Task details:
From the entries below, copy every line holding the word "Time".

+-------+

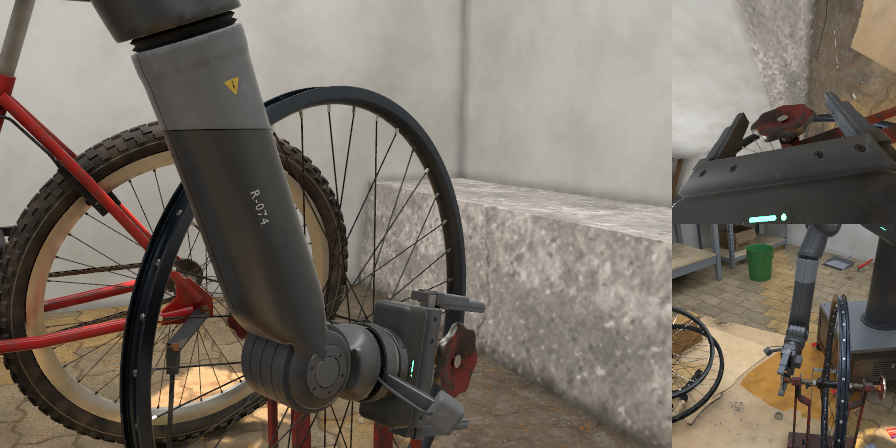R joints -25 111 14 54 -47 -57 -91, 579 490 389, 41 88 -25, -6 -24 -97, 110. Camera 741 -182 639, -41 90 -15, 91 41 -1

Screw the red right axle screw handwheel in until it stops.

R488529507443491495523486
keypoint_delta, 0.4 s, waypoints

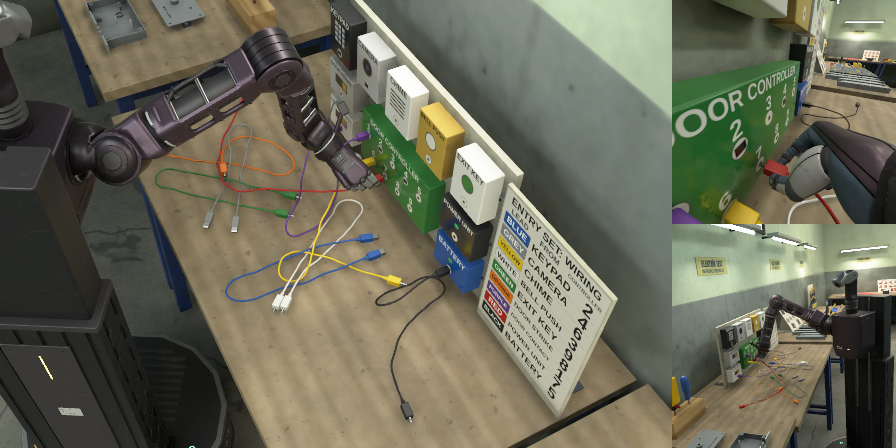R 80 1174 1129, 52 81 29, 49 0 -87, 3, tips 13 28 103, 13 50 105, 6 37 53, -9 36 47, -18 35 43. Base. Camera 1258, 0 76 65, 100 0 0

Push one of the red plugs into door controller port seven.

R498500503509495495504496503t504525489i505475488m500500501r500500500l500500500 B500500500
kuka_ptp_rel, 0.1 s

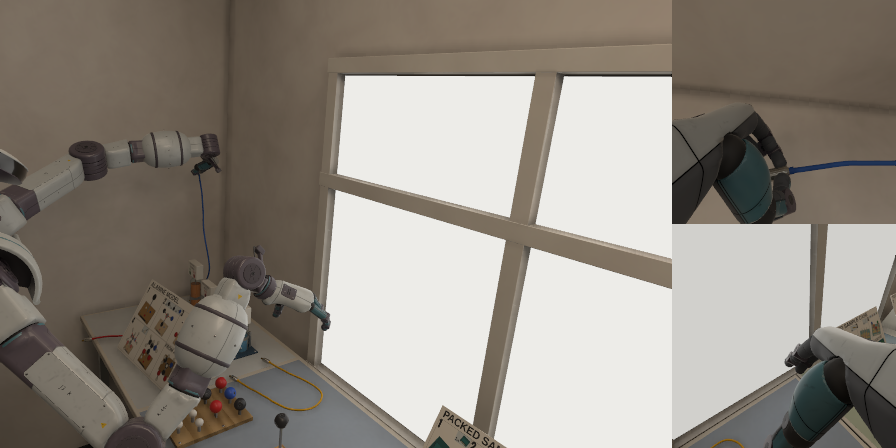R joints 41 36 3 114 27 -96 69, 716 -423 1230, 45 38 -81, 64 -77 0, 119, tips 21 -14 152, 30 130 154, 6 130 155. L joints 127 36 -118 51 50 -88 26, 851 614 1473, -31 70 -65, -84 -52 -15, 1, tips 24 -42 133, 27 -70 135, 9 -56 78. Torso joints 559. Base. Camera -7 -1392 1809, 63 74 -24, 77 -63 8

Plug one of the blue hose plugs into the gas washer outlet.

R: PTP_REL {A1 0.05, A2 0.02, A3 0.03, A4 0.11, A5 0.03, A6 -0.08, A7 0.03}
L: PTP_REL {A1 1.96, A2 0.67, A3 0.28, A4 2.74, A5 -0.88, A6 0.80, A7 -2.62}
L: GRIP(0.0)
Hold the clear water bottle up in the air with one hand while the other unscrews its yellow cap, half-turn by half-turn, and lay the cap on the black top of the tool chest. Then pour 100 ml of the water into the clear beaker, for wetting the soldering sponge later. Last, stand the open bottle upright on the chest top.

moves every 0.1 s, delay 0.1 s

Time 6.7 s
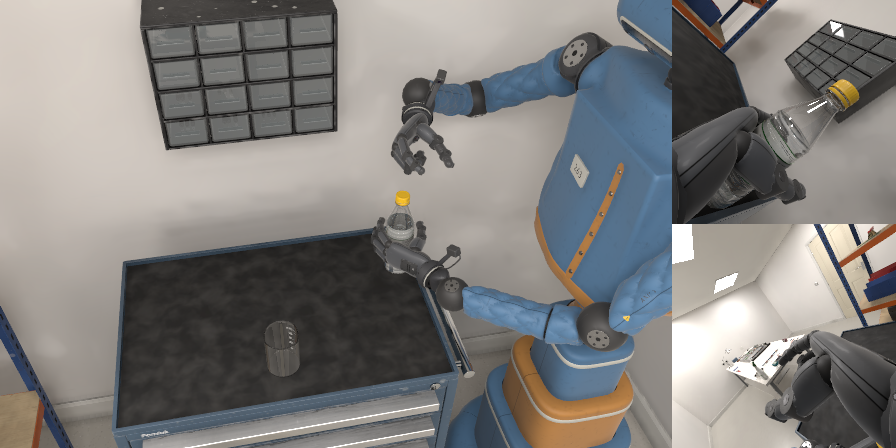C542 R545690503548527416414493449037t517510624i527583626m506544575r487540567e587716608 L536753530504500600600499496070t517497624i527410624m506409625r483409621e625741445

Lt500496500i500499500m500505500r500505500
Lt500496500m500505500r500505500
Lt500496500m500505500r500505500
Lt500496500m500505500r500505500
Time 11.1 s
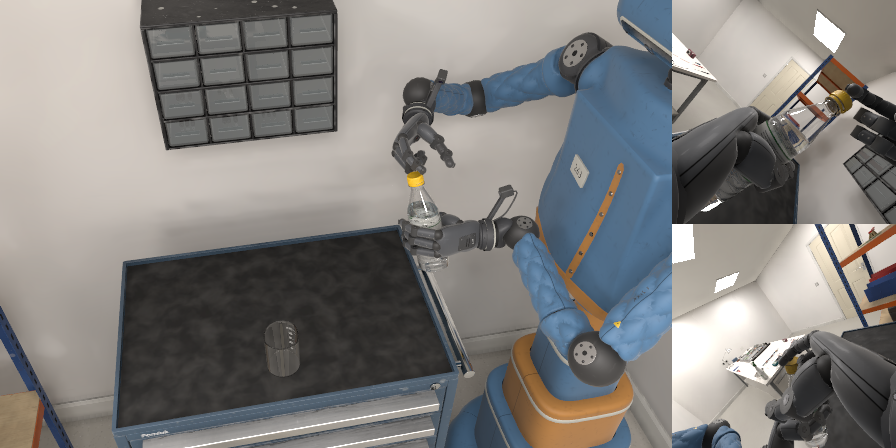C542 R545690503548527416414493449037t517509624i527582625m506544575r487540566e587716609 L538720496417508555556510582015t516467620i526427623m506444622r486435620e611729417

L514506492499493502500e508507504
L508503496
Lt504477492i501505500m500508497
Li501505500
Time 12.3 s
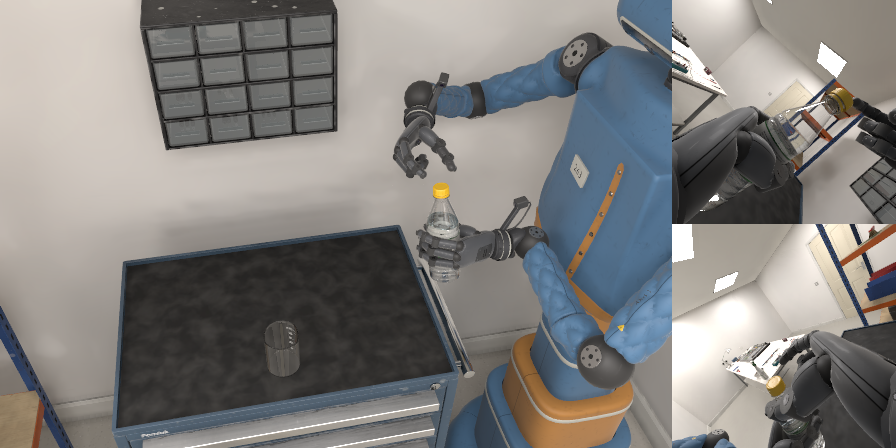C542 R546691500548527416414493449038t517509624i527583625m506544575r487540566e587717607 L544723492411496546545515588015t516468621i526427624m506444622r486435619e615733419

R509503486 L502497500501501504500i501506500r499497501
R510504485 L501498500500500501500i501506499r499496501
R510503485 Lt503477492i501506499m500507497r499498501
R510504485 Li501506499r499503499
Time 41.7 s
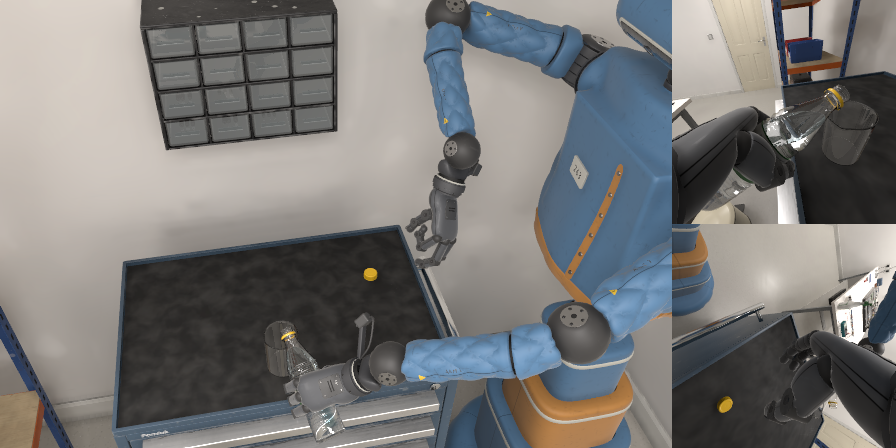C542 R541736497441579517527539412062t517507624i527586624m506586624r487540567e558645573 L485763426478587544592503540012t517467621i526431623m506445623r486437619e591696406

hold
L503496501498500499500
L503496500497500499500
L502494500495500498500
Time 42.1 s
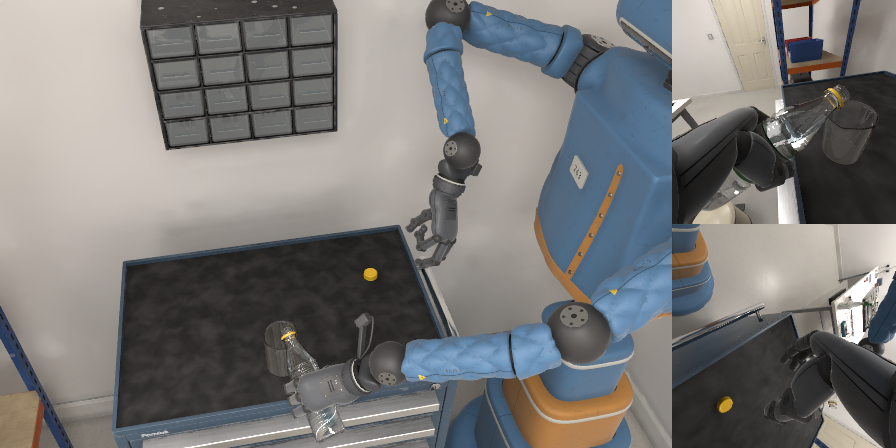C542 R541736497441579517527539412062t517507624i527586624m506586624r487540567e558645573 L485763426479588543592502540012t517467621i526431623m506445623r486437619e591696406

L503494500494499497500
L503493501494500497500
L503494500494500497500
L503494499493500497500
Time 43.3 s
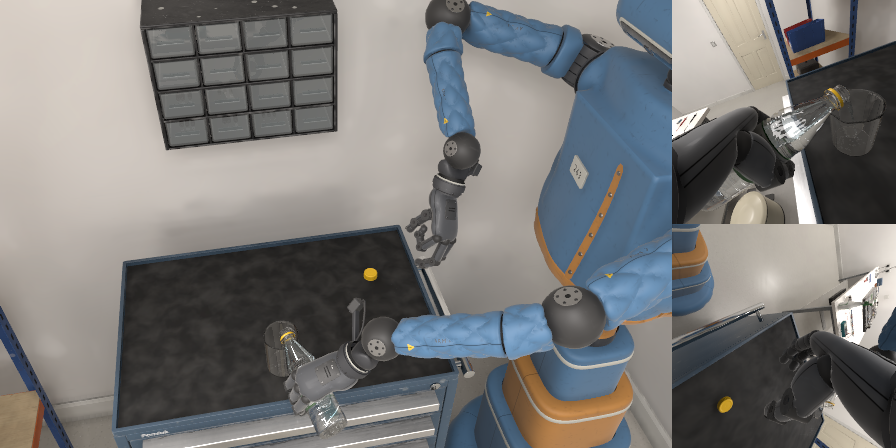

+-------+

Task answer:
Time 6.7 s
Time 11.1 s
Time 12.3 s
Time 41.7 s
Time 42.1 s
Time 43.3 s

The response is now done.